Modern Science vs. Outdated Regulation
Modern analytical methods now allow for much quicker and more accurate confirmation of biosimilar safety and efficacy than was possible when the regulatory framework was first established. These advanced scientific tools enable smarter, more targeted testing that ensures biosimilars are both safe and effective without requiring the extensive, redundant studies currently mandated. The FDA’s insistence on these outdated testing protocols directly contributes to higher healthcare costs and reduced access to life-saving medications for millions of Americans.
“Imagine a world where cutting-edge medicines developed to treat complex conditions like cancer and autoimmune diseases reach patients faster and at a lower cost,” states the Biosimilars Council.
Senators Mike Lee and Rand Paul have been vocal advocates for reforming these regulations, pointing to the European Medicines Agency’s more risk-based approach that has successfully brought biosimilars to market faster without compromising safety. The European model dispenses with unnecessary trial requirements when safety and biosimilarity can be demonstrated through alternative data, resulting in more market competition and lower prices for patients. President Trump’s executive orders aim to bring similar common-sense reforms to the American healthcare system.

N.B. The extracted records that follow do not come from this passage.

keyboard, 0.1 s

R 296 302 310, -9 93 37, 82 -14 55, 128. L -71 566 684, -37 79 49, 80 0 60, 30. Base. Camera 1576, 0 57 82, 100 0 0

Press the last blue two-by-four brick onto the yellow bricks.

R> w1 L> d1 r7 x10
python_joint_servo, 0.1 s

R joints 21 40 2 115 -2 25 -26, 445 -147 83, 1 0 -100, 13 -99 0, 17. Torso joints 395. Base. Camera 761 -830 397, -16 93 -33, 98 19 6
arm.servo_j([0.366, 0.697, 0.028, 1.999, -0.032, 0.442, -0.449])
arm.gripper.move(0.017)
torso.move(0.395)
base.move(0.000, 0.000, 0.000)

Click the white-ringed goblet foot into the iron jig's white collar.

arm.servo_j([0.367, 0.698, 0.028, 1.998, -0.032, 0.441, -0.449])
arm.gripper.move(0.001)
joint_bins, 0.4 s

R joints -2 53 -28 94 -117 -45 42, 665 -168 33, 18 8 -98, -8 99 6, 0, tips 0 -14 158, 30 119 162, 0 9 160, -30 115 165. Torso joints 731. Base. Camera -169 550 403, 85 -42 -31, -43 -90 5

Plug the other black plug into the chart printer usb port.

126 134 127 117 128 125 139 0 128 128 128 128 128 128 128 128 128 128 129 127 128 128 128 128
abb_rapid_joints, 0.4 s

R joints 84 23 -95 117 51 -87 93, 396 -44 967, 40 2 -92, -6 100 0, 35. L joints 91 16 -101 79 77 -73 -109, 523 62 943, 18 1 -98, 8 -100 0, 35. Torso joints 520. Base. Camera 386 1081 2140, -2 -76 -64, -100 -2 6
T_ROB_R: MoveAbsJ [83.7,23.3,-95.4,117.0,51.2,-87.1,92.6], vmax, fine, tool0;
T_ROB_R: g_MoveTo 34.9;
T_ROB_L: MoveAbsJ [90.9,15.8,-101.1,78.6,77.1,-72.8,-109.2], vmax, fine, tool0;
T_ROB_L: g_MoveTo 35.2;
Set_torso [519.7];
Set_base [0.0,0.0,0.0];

Congressional Support for Reform
The U.S. Congress, particularly through the Senate Judiciary Committee, has proposed several pieces of legislation to accelerate generic and biosimilar drug approvals while limiting anti-competitive practices by pharmaceutical companies. These bills focus on easing market entry for lower-cost alternatives and addressing tactics that major drug manufacturers use to delay competition. Combined with Trump’s executive orders, these legislative efforts represent the most significant attempt to reform pharmaceutical pricing in decades.
Florida remains the only state that has received FDA authorization for a State Importation Program (SIP) under current regulations, but progress has stalled due to bureaucratic roadblocks. The May 2025 executive order suggests personal importation from developed nations as an alternative approach to state-based programs, potentially opening new avenues for Americans to access affordable medications. By streamlining the biosimilar approval process and eliminating unnecessary barriers, Trump’s administration aims to deliver on its promise of lower drug prices and improved healthcare access for all Americans.